Professor and Department Chair Tufts University Medford, Massachusetts, United States
Introduction: Hydrogels are water-swollen polymer networks that provide unique opportunities as separations modules, adhesives, and biomaterials. New hydrogel formulations are being developed every day, primarily for biomedical applications, where they are used as controllable bioactive environments to model cell-environment interactions and scale up tissue engineering toward hierarchical structures that cannot be efficiently produced with cells alone. These tissue-mimicking, 3D hydrogels are capable of modeling disease development and testing how cell-microenvironment interactions affect drug treatment efficacy. However, the 3D microenvironments introduce multifaceted design challenges, including simultaneously matching the stiffness, transport properties, and functional biochemical features of native tissue extracellular matrix. Prior work in the Peyton lab has established hydrogel formulations that match the stiffness and biochemical features of human tissues including brain, lung, and bone marrow, but solute transport effects in these hydrogels have not been investigated. Since synthetic polymer hydrogels typically have relatively homogeneous mesh sizes that are orders of magnitude smaller than those of gelatin, collagen, and Matrigel, they are likely much more restrictive to solute transport than those protein-based hydrogels, even when matching stiffness. Here, we use model-based, modular hydrogel design to investigate the role of microenvironment-restricted solute transport on hydrogel-encapsulated cell behaviors.
Materials and
Methods: Multi-arm, vinyl sulfone(VS)-terminated poly(ethylene glycol) (PEG) macromers were crosslinked with PEG-dithiol, matrix metalloproteinase (MMP)-degradable peptides, and pendant integrin-binding peptides to create cell-adhesive, biodegradable 3D hydrogel microenvironments. The number and length of arms per PEG-VS macromer were systematically varied to create hydrogels with equivalent shear modulus to a Matrigel hydrogel, measured by low-deformation force-indentation experiments. Gelation time was measured via rheology, and homogeneous gelation was confirmed via fluorescent peptide distribution and 3D microscopy of the distribution of gel-encapsulated HCC 1954 breast cancer cells. Solute transport through gels was measured using fluorescence recovery after photobleaching (FRAP) and transwell transport assays with a series of fluorescently tagged dextrans up to 150 kDa in size. Protein transwell transports assays using BSA and serum-containing media confirmed that solute restriction was not specific to dextrans.

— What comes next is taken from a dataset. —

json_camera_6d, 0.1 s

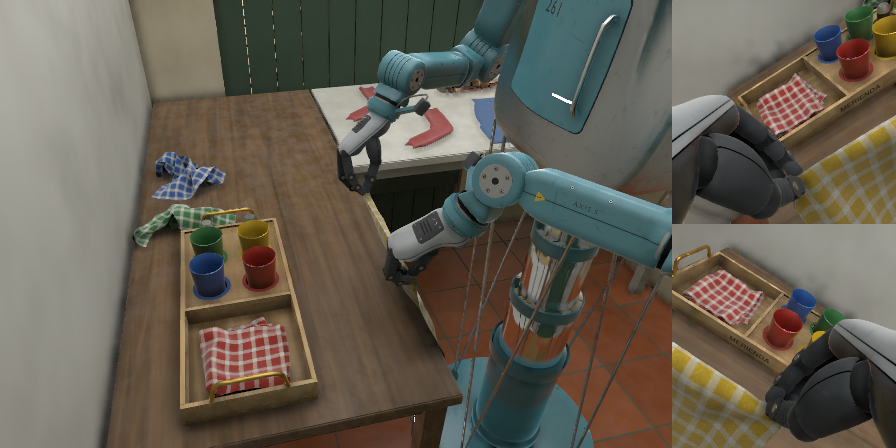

Results, Conclusions, and Discussions: PEG-VS hydrogels spontaneously crosslink in 30 minutes under pH-neutral, physiological conditions without cytotoxic catalysts, making them ideal for encapsulating stress-sensitive cell types. Incorporation of integrin-binding peptides and MMP-degradable peptides do not significantly alter hydrogel stiffness or solute transport properties. However, solute transport is greatly restricted in PEG hydrogels compared to Matrigel, especially for large solute such as cytokines, serum proteins, and antibodies. Access to serum proteins is critical for cell growth and survival, indicating that solute transport remains a limiting factor in the applicability of synthetic hydrogels to 3D encapsulation culture of cells, even after issues of heterogeneity, gelation conditions cytotoxicity, and stiffness matching are addressed. Further optimization of solute transport in hydrogels while keeping other cell-relevant properties unchanged requires insightful hydrogel design and further basic research into how to manipulate and measure solute transport within hydrogels. Structurally decoupling stiffness and solute transport within synthetic hydrogels using the swollen polymer network model (see hydrogeldesign.org) and introducing high-transport void spaces via granular hydrogels provide two distinct, exciting avenues for further designing hydrogels for 3D encapsulation cell culture. Refining hydrogel design for predictable and adaptive solute transport alongside stiffness, biocompatibility, and other cell-relevant properties will support 3D scaling of in vitro cancer modeling and tissue engineering as well as drug delivery applications.